In 1773, the Tuscan doctor and merchant decided to bring viticulture to Virginia. He moved to a farm just south of that owned by one Thomas Jefferson, and soon became a fervent supporter of the American revolutionary movement.

In a series of firebrand letters published in The Virginia Gazette (translated from the Italian by his multitalented neighbor Thomas Jefferson), wrote that “All men are, by nature, equally free and independent”—a sentiment later paraphrased by Jefferson in the Declaration of Independence.

Filippo’s adventures continued in Poland, Russia, and France, but most of the Mazzei clan was happy to remain in Tuscany, tending their 289 acres of vineyards as they have for 24 generations.
Fonterutoli is a wonderful example of the kind of old, centralized aristocratic agricultural estate that has vanished from much of Italy, preserved largely because the Mazzei still own, operate, and inhabit it.

Of course, these days it no longer take a village of peasants to run even a large farm, so the Mazzei have converted several of the old houses into rental apartments and B&B rooms and installed a swimming pool with vineyard views.

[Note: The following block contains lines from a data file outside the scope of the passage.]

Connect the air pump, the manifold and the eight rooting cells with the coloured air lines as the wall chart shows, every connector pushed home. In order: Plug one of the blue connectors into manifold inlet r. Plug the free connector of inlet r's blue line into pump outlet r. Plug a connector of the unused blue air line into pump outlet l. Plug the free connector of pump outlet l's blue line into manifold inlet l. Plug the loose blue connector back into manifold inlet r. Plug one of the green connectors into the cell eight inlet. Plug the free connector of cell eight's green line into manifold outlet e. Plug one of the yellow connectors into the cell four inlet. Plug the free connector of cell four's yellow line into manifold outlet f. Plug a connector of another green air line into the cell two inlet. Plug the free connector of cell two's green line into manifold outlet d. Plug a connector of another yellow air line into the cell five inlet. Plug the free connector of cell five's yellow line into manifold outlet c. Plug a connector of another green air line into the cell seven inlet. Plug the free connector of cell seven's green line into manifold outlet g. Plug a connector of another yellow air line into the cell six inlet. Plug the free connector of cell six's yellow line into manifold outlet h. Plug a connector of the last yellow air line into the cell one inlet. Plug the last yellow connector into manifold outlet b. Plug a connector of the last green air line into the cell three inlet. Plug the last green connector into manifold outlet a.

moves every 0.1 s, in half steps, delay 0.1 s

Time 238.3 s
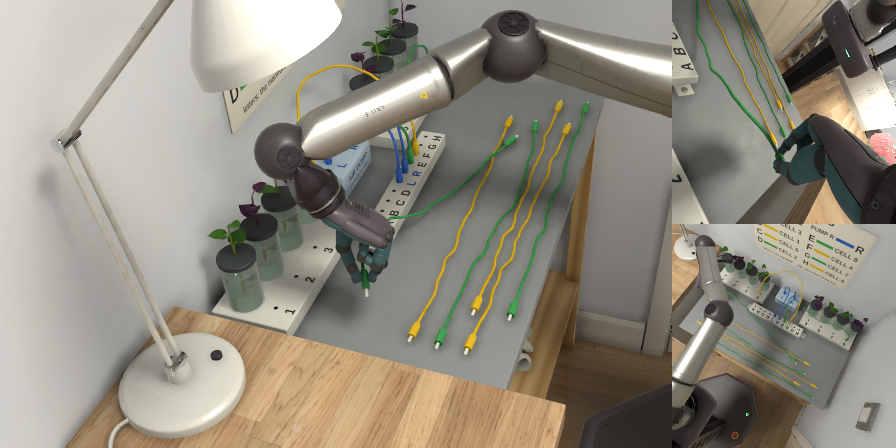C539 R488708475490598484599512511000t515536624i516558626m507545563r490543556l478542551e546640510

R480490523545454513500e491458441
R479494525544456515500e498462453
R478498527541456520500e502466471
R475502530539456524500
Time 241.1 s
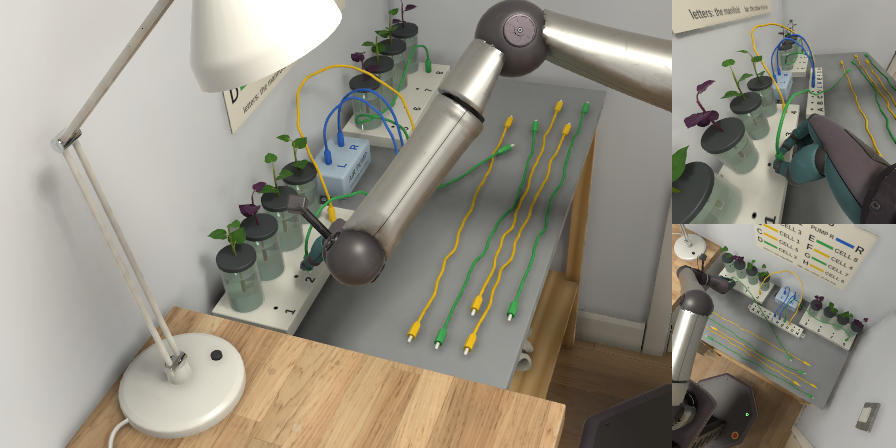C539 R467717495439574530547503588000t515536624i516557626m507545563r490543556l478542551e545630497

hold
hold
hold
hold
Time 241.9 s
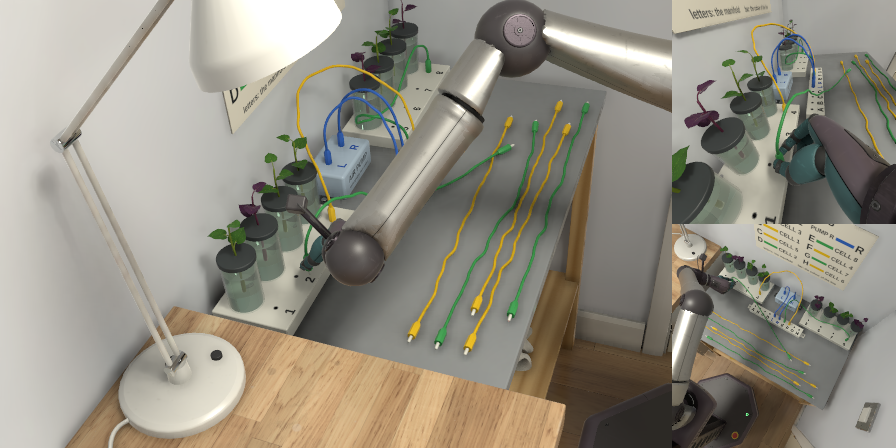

Rates vary according to season and room size. Rooms at the B&B are available by the night, but the apartments require a minimum stay of two nights (three if one happens to be a Saturday)—and in summer the management favors weeklong stays.

Apartments in the main village

Three of the apartments share the elongated village square with the family villa and San Miniato church.

The lodgings are simple and genuine: large rooms with stone walls, working fireplaces, open-beamed ceilings, and terracotta floors filled with nondescript, slightly battered furnishings that are old without being antique—very homey.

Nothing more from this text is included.